We have now learned of the CEN’s response. Writing in Conservative Home, Sam Hall, the director of CEN, could not have made it clearer: ‘It was welcome to see the party today recommitting to tackling climate change, and acknowledging that handing on a cleaner environment to future generations is a fundamentally conservative mission.
‘Climate change is one of the greatest threats we face to our country’s prosperity and security. If we do nothing, we face ever higher costs from flooding, retreating coastlines, poorer harvests, declining nature and uninsurable assets. It is not something we can simply opt out of.
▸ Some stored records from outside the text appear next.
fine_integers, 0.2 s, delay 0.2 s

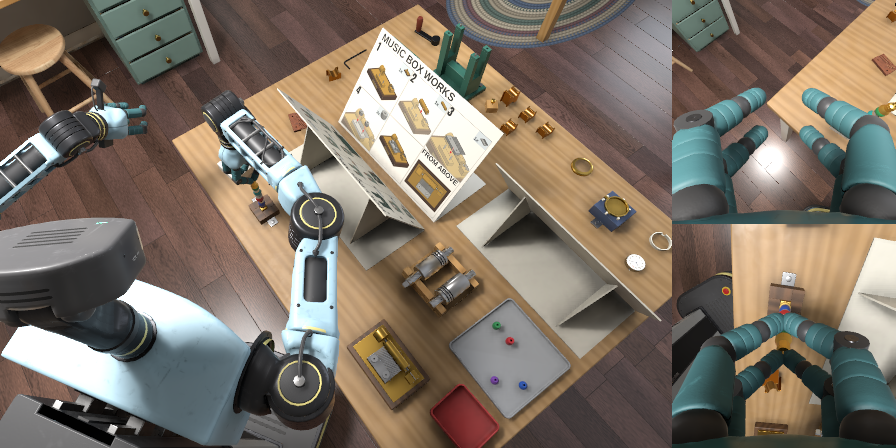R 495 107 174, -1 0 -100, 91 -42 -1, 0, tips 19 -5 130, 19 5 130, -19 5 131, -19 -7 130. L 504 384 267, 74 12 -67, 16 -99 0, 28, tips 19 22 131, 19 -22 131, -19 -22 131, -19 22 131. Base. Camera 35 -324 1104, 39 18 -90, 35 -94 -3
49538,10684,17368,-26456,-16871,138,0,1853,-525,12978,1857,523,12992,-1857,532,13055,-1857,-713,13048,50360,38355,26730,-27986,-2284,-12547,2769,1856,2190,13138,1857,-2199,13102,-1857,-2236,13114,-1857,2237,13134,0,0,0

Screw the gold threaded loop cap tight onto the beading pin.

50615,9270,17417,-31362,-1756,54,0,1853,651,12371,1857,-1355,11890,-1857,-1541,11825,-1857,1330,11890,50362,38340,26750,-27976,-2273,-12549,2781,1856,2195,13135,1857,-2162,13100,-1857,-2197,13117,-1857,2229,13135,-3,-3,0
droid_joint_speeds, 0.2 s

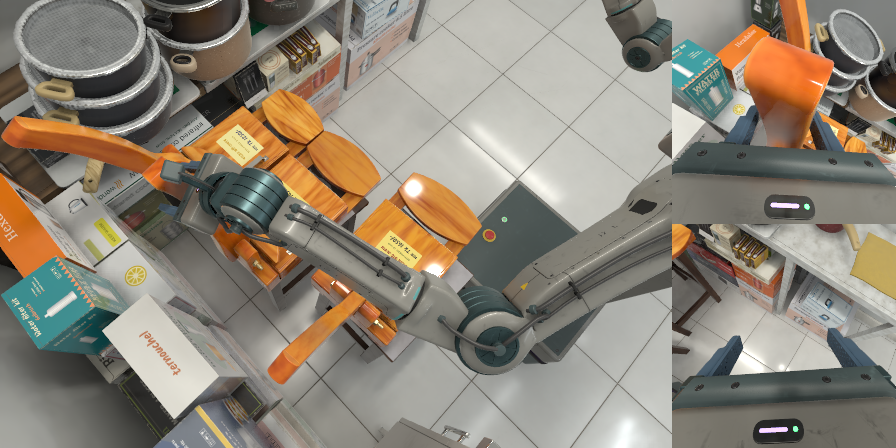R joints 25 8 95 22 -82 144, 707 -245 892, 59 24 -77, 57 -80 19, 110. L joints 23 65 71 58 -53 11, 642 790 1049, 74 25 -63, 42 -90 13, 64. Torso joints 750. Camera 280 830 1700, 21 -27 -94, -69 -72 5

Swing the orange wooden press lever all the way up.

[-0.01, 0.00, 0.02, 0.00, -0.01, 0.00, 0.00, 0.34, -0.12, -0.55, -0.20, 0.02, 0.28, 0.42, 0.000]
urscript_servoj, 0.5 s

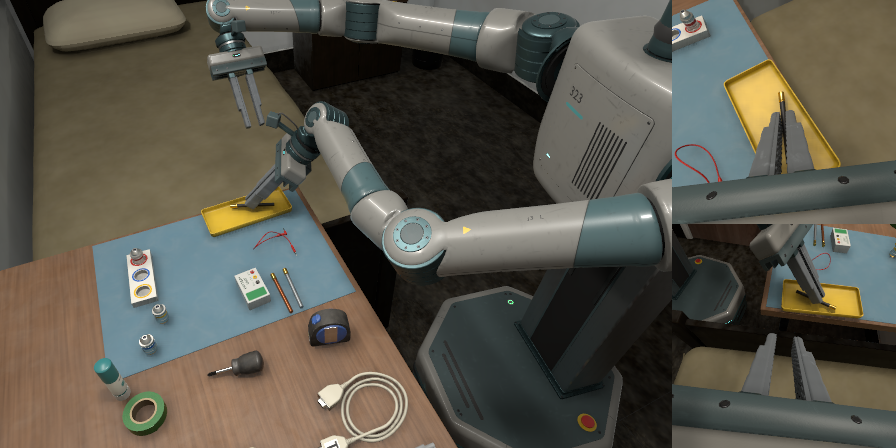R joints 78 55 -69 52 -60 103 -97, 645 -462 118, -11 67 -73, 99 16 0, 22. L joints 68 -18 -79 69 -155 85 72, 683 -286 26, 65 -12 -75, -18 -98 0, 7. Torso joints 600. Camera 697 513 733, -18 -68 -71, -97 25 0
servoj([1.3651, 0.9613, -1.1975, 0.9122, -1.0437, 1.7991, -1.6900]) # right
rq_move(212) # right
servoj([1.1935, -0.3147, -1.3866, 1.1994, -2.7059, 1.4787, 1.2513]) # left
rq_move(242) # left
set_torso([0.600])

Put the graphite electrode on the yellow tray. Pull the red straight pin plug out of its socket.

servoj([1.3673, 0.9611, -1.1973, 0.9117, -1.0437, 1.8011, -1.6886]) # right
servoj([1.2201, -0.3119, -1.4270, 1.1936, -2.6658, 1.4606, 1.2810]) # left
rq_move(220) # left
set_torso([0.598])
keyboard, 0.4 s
The UK is only a tiny share of global emissions, but we can and should play an outsized role in addressing this challenge through leveraging our strengths in technology and finance.
‘To encourage others to go further and faster, UK climate leadership must not be abandoned but reinvented in a more credible, conservative fashion.’
He goes on to call for Badenoch to quickly come up with ‘a suite of concrete policies on how we will reduce emissions, drive innovation in clean technology, restore nature, and adapt to warmer temperatures’.
All in all, as far as the CEN is concerned, it will be business as usual. While the Climate Change Act itself might be scrapped, a Conservative government will carry on with basically the same policies as Ed Miliband is pursuing.
And as he finishes by saying it will cost us all a fortune:
‘To be taking climate change seriously, we must be willing to bear some proportionate costs now to tackle it for future generations’ sake.’
It remains to be seen how Badenoch will respond to this, although my guess is that her thinking is already closely aligned with Hall’s.
So it looks like under a Conservative government we will still have Net Zero, just not in name.
What about EVs, Kemi?
There is an interesting addendum to all of this. Mike Graham on Talk TV interviewed Matt Vickers, the Conservative Party deputy chairman shortly after Kemi’s speech, and specifically asked whether the 2030 ban on petrol cars would be lifted.
Answer came there none, just a load of waffle. Clearly it is not something that Badenoch has even bothered to think about, despite the fact that it is the number one issue facing the general public as far as Net Zero is concerned.
It is evidence that the supposed U-turn on Net Zero is no more than window dressing and that nothing will actually change in practice. The interesting thing is that Vickers is, you guessed it, a member of the CEN.